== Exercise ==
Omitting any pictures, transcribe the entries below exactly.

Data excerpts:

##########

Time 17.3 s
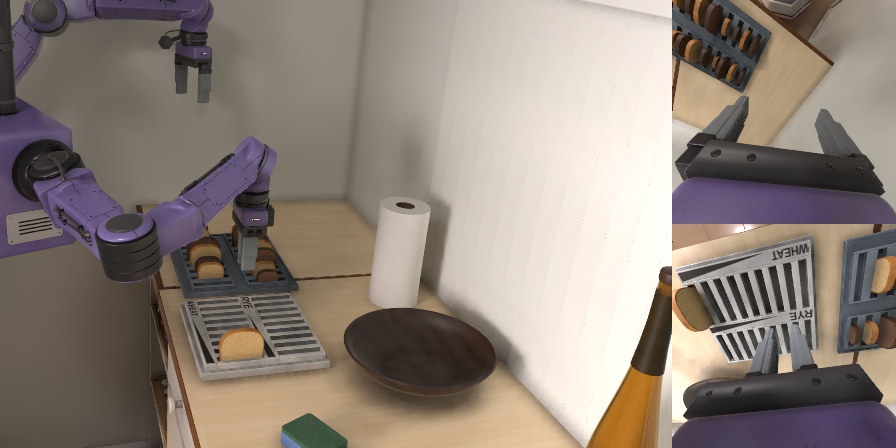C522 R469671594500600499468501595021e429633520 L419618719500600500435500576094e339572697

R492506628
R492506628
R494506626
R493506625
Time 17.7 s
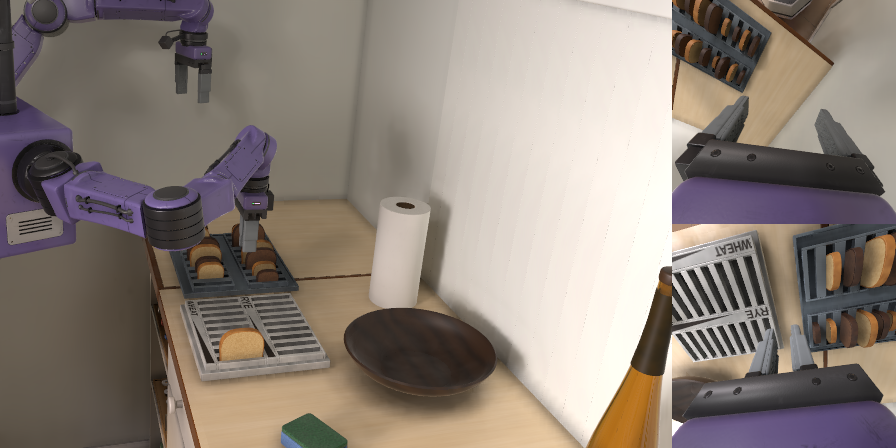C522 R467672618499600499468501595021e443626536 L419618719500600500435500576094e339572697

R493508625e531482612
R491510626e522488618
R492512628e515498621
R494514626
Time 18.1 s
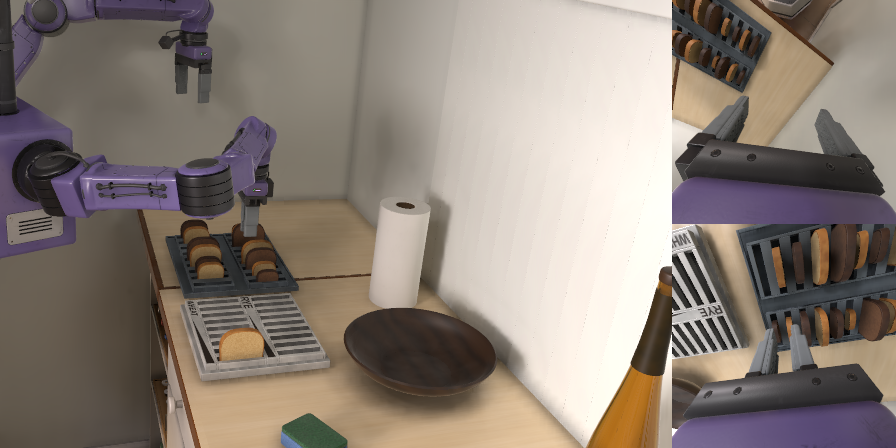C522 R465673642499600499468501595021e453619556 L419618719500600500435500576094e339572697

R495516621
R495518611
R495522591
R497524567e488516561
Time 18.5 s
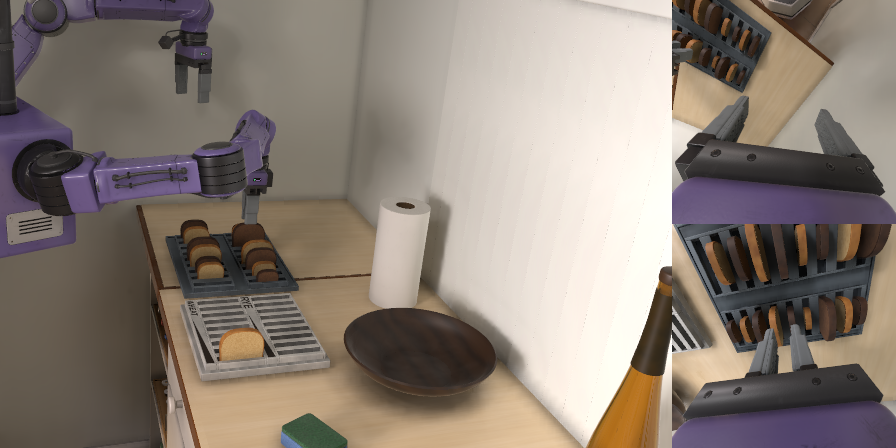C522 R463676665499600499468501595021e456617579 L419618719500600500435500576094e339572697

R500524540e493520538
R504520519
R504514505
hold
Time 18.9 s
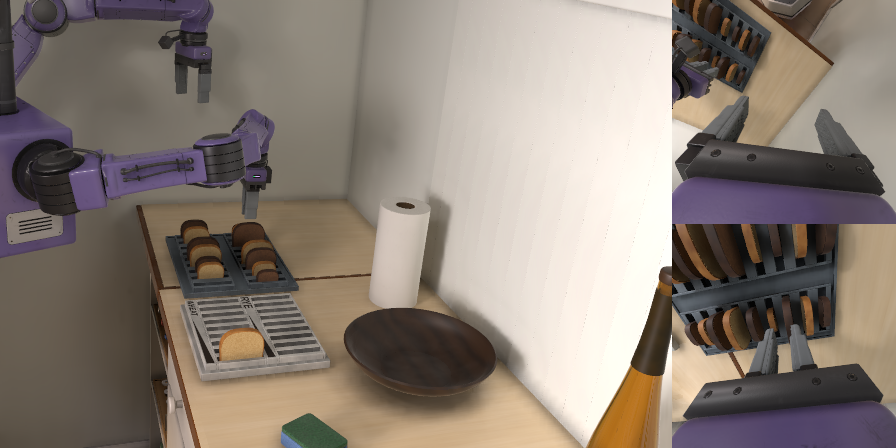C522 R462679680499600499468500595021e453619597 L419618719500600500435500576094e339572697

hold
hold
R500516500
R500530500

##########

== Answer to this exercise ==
Time 17.3 s
C522 R469671594500600499468501595021e429633520 L419618719500600500435500576094e339572697

R492506628
R492506628
R494506626
R493506625
Time 17.7 s
C522 R467672618499600499468501595021e443626536 L419618719500600500435500576094e339572697

R493508625e531482612
R491510626e522488618
R492512628e515498621
R494514626
Time 18.1 s
C522 R465673642499600499468501595021e453619556 L419618719500600500435500576094e339572697

R495516621
R495518611
R495522591
R497524567e488516561
Time 18.5 s
C522 R463676665499600499468501595021e456617579 L419618719500600500435500576094e339572697

R500524540e493520538
R504520519
R504514505
hold
Time 18.9 s
C522 R462679680499600499468500595021e453619597 L419618719500600500435500576094e339572697

hold
hold
R500516500
R500530500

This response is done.